Sunday, February 4, 2007


I.. The fetus has been protected as any other human life by a majority of civilizations.
"Over a period of about two thousand years the state has built up a defense in behalf of children, born and unborn, against the aggressive and proprietary instincts of their progenitors.

Prior to the seventeenth century the prevailing doctrine has been that of the Aristotelian school. Aristotle taught that forty days after conception the fetus underwent a transformation that made it human. THIS NOTION WAS SUCCESSFULLY ATTACKED IN 1621 AS MEDICAL NONSENSE BY PAULO ZACCHIA in his Questiones Medico-Legales, 9.1. Therefore the medical profession gradually accepted the view that there was no valid line to be drawn within the womb and the law slowly but surely followed the medical lead." Dennis Horan, et al. "The Legal Case For The Unborn Child," Abortion and Social Justice (New York: Sheed & Ward, 1972) p. 107.

A. The Constitution does not guarantee the right to an abortion.
"Constitutional liberty is always a relative term, and, at most, means liberty regulated by just and impartial laws . . . a statute does not deprive a citizen of his liberty in the constitutional sense simply because it imposes burdens, abridges freedom of action, regulates occupations, or subjects individuals to restraints in matters which affect public interests of the rights of others." 16 American Jurist 2nd Constitutional Law, Section 60 p. 688-689.

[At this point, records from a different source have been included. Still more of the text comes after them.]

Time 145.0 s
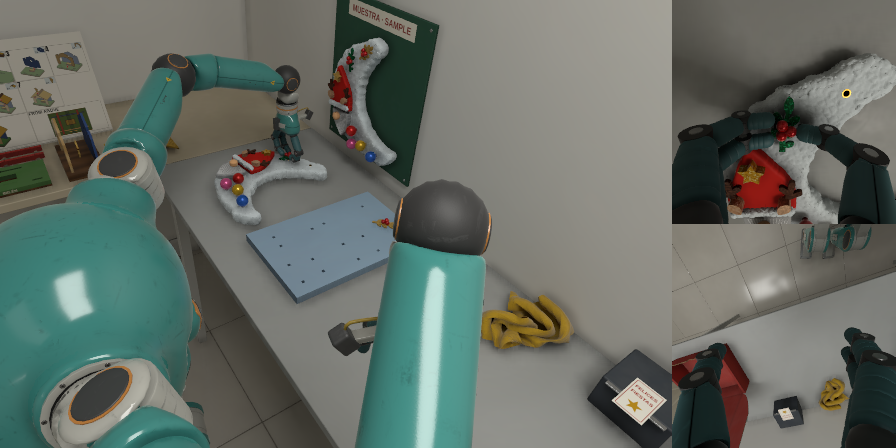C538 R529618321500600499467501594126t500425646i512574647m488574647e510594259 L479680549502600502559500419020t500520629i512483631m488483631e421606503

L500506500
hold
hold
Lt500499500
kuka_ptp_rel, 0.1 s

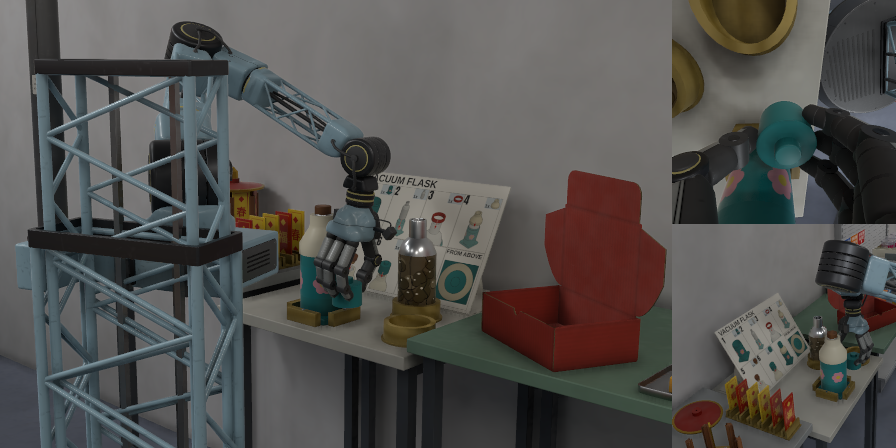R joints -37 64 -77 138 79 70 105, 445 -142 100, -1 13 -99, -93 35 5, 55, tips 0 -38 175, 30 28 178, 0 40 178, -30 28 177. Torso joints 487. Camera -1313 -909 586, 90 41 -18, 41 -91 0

B. The Declaration of Independence includes the unborn.
We hold these truths to be self-evident, that all men are created equal, that they are endowed by their Creator with certain unalienable rights, that among these are life, liberty and the pursuit of happiness. That to secure these rights, Governments are instituted among men, deriving their just powers from the consent of the governed. That whenever any Form of Government becomes destructive of these ends, it is the right of the people to alter or to abolish it, and to institute new government laying its foundation on such principles and organizing its powers in such form as to them shall seem most likely to effect their safety and happiness. Declaration of Independence

C. The Charter of the United Nations pledges protection of human rights.
. . . It is essential, if man is not to be compelled to have recourse, as a last resort, to rebellion against tyranny and oppression, that human rights should be protected by the rule of law. Charter of the United nations

D. The United Nations Declaration of the rights of the Child guarantees protection to the unborn.
. . . "The child, by reason of his physical and mental immaturity, needs special safeguards and care, including appropriate legal protection before as well as after birth." United Nations Declaration of the Rights of the Child, Ratified, 1959

E. Abortion is not a private matter.
Abortion is not a private matter. The destruction of human life, even "incipient" or developing life in the womb, can never be considered a private matter under our law. The contention that it is a private matter would be too ludicrous and absurd to even argue were it not so often put forth under such intellectually impeccable auspices. Would those civil libertarians who argue that abortion is a private matter argue that the exercise of civil rights is purely a private matter between the black man and the man that thwarts them? Certainly not. Just as the civil right to vote must be protected by law, so too the most fundamental and basic of all civil rights -- the Right to Life -- must be protected by law. Dennis Horan,, "The Legal Case For The Unborn Child," Abortion and Social Justice (Sheed and Ward, New York, 1972) p. 105.

Nor is abortion merely a sectarian religious problem or one for the area of "private" morality. Abortion is nothing less than a question of civil rights: Does the unborn child have a civil right to live? If he or she does, is it not then the duty of all citizens in a pluralistic society regardless of religious faith or private moral sensitivities, to protect the unborn child's civil rights?